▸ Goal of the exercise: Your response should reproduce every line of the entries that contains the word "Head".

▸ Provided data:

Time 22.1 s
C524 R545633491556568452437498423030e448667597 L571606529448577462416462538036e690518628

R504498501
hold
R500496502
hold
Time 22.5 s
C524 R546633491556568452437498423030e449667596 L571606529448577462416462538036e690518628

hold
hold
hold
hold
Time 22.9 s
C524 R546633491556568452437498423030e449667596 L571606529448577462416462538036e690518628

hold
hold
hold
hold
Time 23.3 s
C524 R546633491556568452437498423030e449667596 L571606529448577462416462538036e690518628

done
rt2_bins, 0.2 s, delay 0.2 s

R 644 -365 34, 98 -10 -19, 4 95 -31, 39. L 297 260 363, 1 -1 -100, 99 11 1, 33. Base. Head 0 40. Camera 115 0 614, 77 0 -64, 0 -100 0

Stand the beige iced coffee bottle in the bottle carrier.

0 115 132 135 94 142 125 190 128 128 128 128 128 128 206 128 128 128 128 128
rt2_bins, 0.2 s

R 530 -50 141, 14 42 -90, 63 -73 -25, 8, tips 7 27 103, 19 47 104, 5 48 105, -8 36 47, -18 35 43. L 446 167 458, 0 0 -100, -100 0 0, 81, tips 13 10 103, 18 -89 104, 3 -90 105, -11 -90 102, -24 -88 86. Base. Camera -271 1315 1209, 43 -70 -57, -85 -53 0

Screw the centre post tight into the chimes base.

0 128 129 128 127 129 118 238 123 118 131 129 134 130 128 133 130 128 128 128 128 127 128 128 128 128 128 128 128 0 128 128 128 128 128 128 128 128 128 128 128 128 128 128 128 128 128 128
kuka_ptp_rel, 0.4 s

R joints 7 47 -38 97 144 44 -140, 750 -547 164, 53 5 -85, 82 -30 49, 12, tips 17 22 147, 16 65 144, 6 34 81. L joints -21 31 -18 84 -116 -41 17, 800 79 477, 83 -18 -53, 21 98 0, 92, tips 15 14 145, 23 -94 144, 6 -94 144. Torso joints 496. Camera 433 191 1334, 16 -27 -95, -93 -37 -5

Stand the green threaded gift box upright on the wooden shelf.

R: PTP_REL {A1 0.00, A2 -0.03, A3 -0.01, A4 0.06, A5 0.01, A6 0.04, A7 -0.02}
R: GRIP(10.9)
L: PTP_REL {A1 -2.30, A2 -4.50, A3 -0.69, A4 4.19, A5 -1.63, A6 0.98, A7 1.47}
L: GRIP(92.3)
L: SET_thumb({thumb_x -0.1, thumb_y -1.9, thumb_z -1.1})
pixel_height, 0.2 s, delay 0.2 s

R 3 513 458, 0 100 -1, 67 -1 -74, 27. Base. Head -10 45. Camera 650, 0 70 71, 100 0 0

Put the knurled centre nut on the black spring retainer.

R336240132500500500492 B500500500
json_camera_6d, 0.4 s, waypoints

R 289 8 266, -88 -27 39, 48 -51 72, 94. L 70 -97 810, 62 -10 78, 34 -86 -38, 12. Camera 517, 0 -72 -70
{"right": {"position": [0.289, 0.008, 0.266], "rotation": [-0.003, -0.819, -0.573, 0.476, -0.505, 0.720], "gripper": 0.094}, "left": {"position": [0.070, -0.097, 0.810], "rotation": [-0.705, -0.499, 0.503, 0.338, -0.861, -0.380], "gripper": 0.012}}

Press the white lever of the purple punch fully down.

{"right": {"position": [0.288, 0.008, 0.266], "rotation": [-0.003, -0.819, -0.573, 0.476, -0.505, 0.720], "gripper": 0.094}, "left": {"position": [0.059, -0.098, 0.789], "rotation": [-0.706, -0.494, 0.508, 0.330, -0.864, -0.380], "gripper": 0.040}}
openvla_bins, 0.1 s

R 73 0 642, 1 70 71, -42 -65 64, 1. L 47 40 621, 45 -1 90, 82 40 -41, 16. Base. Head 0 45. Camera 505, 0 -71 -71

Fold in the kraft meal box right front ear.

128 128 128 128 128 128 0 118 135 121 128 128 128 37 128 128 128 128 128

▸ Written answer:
R 644 -365 34, 98 -10 -19, 4 95 -31, 39. L 297 260 363, 1 -1 -100, 99 11 1, 33. Base. Head 0 40. Camera 115 0 614, 77 0 -64, 0 -100 0
R 3 513 458, 0 100 -1, 67 -1 -74, 27. Base. Head -10 45. Camera 650, 0 70 71, 100 0 0
R 73 0 642, 1 70 71, -42 -65 64, 1. L 47 40 621, 45 -1 90, 82 40 -41, 16. Base. Head 0 45. Camera 505, 0 -71 -71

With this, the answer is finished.